В итоге они серьезно поспорили обо всем, в частности о сеансе, и это сильно подорвало их дружбу. Дойл говорил, что они из искреннего сострадания хотели дать сыну возможность пообщаться с матерью, как-то утешить его и примирить с утратой; что сам Гудини был поражен, впечатлен и тронут. Гудини же уверял, что сохранял полную невозмутимость и все его надежды ощутить присутствие матери никоим образом не оправдались.
Гудини не стал говорить Дойлу, что мать его изъяснялась на ломаном английском, а уж писать и вовсе не умела. Кроме того, так совпало, что тот день, 17 июня, был днем ее рождения, и Гудини был уверен — она не забыла бы об этом упомянуть. Ну и наконец, он недоумевал, почему на каждом листе леди Дойл рисовала крест: ведь мать его была иудейского вероисповедания, и уж что-что, а крест тут был ни при чем.
Для Гудини сеанс явился окончательным подтверждением того, что спиритуализм — сплошной обман. Разумеется, он вовсе не считал, что Дойлы намеренно вводили его в заблуждение — просто сами они заблуждались. И потому он ничего не возразил — из уважения к хозяину и нежелания расстраивать леди Дойл. После того вечера они еще несколько раз встречались в Нью-Йорке на обедах и в театре, а 24 июня иллюзионист поднялся на борт лайнера “Адриатика”, чтобы попрощаться с семейством Дойлов.
Несколько месяцев Гудини не распространялся о том, что произошло в Атлантик-Сити. Но хотя ему и не хотелось предавать друзей, все же он не желал, чтобы люди думали, будто он и впрямь вступил в общение с матерью, тем более что в каком-то смысле он расценивал это как насмешку над ее памятью и своими сыновьними чувствами. И 30 октября 1922 года в “Нью-Йорк сан” вышла его статья, где он сообщал, что никакого контакта не было, что он испытывал ту же горечь и одиночество, как и всегда после смерти матери. Написал Гудини и о том, что его изумила, так сказать, лингвистическая сторона дела.
Дойл был возмущен, он счел статью предательской и оскорбительной по отношению к Джин. Гудини получил от него весьма резкое письмо. С точки зрения Дойла, не имело ни малейшего значения, что мать Гудини была безграмотна, — ведь она лишь передавала сообщение, а писала-то леди Дойл. (Несколько нелогично, ибо суть “автоматического письма” в том и заключается, что рукой медиума водит дух.) Впрочем, он объяснил Гудини, что духи постоянно повышают свой образовательный уровень, и его мать могла как следует подучить английский на том свете. Он полагал, что Гудини проявил себя человеком узколобым и неблагодарным, страдающим, как он выразился, “комплексом маго-Гудинитис”. Они еще какое-то время обменивались письмами, полемизировали в прессе, и, несмотря на охлаждение отношений, сумели сохранить видимость дружбы.

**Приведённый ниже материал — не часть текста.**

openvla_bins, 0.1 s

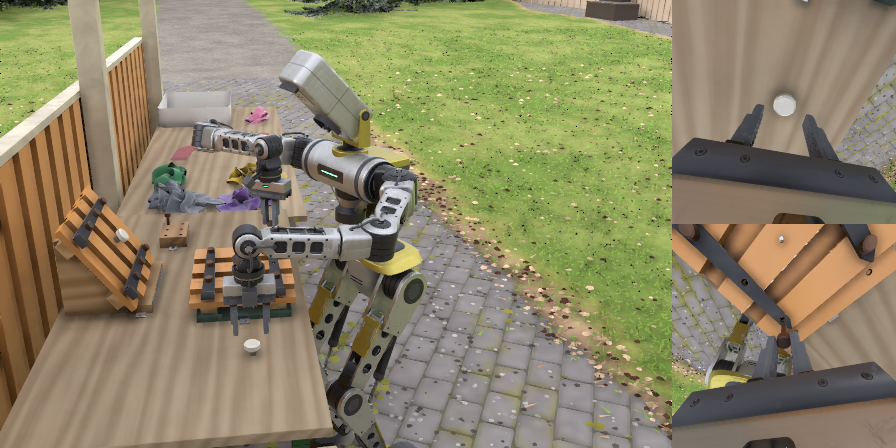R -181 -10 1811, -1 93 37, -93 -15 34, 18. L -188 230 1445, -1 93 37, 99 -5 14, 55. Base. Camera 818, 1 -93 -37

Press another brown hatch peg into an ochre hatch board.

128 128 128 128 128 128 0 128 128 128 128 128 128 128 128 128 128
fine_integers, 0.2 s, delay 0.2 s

Турне Дойла по Штатам вновь пробудило там интерес к спиритуализму, и в декабре 1922 года весьма уважаемый “Американский научный журнал” предложил 2500 долларов тому, кто сумеет продемонстрировать настоящий психический феномен при условии строжайшего контроля экспертной комиссии, а еще 2500 тому, кто совершит материализацию. Одним из экспертов был Гудини, чтобы “гарантировать зрителям отсутствие каких-либо трюков”.

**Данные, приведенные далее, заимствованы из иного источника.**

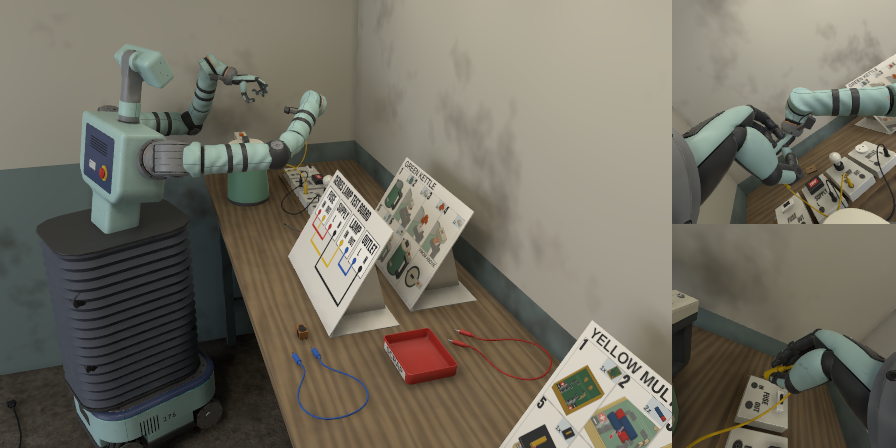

Конан Дойл был до крайности недоволен и самим конкурсом, и участием Гудини. Он писал Орсону Мунну, редактору “Американского научного журнала”, что денежный интерес “привлечет мошенников со всей страны”, а в письме к Гудини поинтересовался, о какой непредвзятости может идти речь, если всем известно его скептическое отношение к спиритуализму. “Боюсь, что ваши недавние высказывания не только отпугнут любого порядочного медиума — ведь они люди, а не бесчувственные машины, — но и вообще сделают появление духов невозможным, поскольку они тоже не любят атмосферы враждебности”.
Среди прочих участие в конкурсе решила принять и некая Марджери, с которой Дойл познакомился в Бостоне. На самом деле ее звали Мина Крэндон. Она была красавица, и несмотря на то, что была замужем за преуспевающим бостонским хирургом Лероем Годдардом Крэндоном, у нее не было недостатка в поклонниках, считавших ее величайшим в истории медиумом. Известность ее носила весьма скандальный характер: поговаривали, что на ее сеансах творится черт-те что и нередко она является на них полностью обнаженной. Проводником ей в потусторонний мир служил ее брат Уолтер, пожарный, погибший в 1911 году в железнодорожной катастрофе. Для материализации его духа она использовала эктоплазму из вагины, а на столе хранила восковой отпечаток его большого пальца, снятый на одном из сеансов.